Tomorrow never knows...

Tomorrow never knows...
It is not dying, it is not dying.

segunda-feira, 19 de setembro de 2011

...I can't.

Chega uma hora em que percebe que quanto mais você continuar dando 'murro em ponta de faca', tudo será pior depois. Vai haver ferimentos profundos demais para cicatrizar. E aí você se questiona sobre sua vida e sobre o que quer de verdade. Começa a olhar e a enxergar tudo o que está errado e não te faz feliz.
Chega uma hora em que ciclos têm de se encerrar, para receber um novo e ter a oportunidade de não cometer os mesmos erros e evoluir.
Por quanto tempo mais irá deixar de ouvir a si mesmo? Quanto tempo mais vai deixar de fazer o que quer? Quanto tempo mais vai deixar de se amar em primeiro lugar?
Ninguém disse que viver seria fácil. Mas tem coisas pequenas que nem percebemos que podem sim amenizar muitas das dificuldades que encontramos em nossos caminhos. As pessoas sempre se esquecem que nas pequenezas, existe muito significado. O ser humano fora de sua frequência natural, deixou-se levar pela dura realidade de trabalhar para se sustentar e além de tudo ter que engolir vários sapos por dia.
Mostra que não vale a pena. Tem que cuidar de si. Fazer o que gosta, o que quer e ser parte do todo sem se preocupar tanto com o material, deixar para lá o ego. Apenas encontrar a felicidade e a paz interior. Porque embora busquemos a felicidade em outrem, ela está em nós mesmos; ficamos cegos com o "brilho" e a "fumaça" dos dias em que vivemos.

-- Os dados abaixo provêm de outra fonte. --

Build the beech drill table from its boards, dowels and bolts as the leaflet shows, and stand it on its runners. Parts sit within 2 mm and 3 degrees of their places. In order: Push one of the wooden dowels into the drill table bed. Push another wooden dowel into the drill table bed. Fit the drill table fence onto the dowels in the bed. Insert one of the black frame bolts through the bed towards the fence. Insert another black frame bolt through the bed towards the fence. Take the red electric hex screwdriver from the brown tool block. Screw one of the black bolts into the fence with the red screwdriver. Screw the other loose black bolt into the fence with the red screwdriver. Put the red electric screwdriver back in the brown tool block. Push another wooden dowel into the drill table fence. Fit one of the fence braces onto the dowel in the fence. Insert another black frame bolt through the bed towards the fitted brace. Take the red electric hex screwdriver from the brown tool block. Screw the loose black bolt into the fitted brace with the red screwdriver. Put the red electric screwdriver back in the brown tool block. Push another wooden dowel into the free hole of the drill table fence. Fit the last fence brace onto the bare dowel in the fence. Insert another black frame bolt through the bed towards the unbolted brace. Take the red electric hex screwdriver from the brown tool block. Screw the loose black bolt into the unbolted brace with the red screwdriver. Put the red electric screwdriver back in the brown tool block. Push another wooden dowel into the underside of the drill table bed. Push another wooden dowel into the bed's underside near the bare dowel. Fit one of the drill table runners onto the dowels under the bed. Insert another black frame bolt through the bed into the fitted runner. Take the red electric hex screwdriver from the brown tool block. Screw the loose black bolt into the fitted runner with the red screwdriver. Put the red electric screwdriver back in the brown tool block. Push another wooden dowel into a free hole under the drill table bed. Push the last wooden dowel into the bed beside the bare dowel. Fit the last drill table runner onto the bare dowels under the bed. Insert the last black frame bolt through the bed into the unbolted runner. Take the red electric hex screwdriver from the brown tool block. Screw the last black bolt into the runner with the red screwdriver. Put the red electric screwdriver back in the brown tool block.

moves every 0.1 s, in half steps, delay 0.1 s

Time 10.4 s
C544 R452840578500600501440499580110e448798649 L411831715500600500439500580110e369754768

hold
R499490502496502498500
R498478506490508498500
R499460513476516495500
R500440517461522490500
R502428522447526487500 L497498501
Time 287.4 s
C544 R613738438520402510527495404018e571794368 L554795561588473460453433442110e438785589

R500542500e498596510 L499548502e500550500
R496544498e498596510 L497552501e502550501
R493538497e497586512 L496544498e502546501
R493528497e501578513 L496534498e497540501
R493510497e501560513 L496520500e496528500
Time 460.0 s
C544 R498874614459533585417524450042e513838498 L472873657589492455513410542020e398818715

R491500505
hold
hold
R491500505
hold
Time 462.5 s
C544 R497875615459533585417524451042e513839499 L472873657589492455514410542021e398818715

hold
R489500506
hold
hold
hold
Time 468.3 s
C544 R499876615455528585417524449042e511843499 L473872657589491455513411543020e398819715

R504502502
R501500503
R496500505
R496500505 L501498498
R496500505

É por isso que desgastar-se é perda de tempo. É só mais uma oportunidade para ferir-se cada vez mais, quando se tem a opção de seguir em frente.

My fingertips are holding onto the cracks in our foundation,
And I know that I should let go,
But I can't.
And everytime we fight I know it's not right,
Everytime that you're upset and I smile.
I know I should forget, but I can't.